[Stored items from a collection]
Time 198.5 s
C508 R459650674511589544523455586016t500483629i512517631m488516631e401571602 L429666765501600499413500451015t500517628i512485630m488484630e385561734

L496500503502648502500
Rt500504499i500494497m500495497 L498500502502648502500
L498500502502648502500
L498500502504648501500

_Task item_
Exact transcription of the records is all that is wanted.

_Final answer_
Time 198.5 s
C508 R459650674511589544523455586016t500483629i512517631m488516631e401571602 L429666765501600499413500451015t500517628i512485630m488484630e385561734

L496500503502648502500
Rt500504499i500494497m500495497 L498500502502648502500
L498500502502648502500
L498500502504648501500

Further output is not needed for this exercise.